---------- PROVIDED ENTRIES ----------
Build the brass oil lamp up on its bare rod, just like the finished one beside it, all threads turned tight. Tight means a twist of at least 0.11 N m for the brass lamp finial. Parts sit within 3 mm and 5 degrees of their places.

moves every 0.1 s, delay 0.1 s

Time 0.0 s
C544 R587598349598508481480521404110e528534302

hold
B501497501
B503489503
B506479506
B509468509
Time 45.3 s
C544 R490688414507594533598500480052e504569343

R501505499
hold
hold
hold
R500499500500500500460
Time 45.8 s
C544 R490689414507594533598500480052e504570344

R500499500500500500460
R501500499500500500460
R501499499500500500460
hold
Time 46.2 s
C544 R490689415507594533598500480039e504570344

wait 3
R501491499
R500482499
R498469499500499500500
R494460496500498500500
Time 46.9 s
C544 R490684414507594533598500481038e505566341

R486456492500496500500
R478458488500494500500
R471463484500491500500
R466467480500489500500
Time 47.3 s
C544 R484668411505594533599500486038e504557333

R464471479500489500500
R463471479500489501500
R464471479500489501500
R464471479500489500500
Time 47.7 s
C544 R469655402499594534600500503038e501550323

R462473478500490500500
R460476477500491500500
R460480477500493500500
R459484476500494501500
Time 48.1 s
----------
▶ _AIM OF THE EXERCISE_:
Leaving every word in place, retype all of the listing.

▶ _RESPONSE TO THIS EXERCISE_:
Build the brass oil lamp up on its bare rod, just like the finished one beside it, all threads turned tight. Tight means a twist of at least 0.11 N m for the brass lamp finial. Parts sit within 3 mm and 5 degrees of their places.

moves every 0.1 s, delay 0.1 s

Time 0.0 s
C544 R587598349598508481480521404110e528534302

hold
B501497501
B503489503
B506479506
B509468509
Time 45.3 s
C544 R490688414507594533598500480052e504569343

R501505499
hold
hold
hold
R500499500500500500460
Time 45.8 s
C544 R490689414507594533598500480052e504570344

R500499500500500500460
R501500499500500500460
R501499499500500500460
hold
Time 46.2 s
C544 R490689415507594533598500480039e504570344

wait 3
R501491499
R500482499
R498469499500499500500
R494460496500498500500
Time 46.9 s
C544 R490684414507594533598500481038e505566341

R486456492500496500500
R478458488500494500500
R471463484500491500500
R466467480500489500500
Time 47.3 s
C544 R484668411505594533599500486038e504557333

R464471479500489500500
R463471479500489501500
R464471479500489501500
R464471479500489500500
Time 47.7 s
C544 R469655402499594534600500503038e501550323

R462473478500490500500
R460476477500491500500
R460480477500493500500
R459484476500494501500
Time 48.1 s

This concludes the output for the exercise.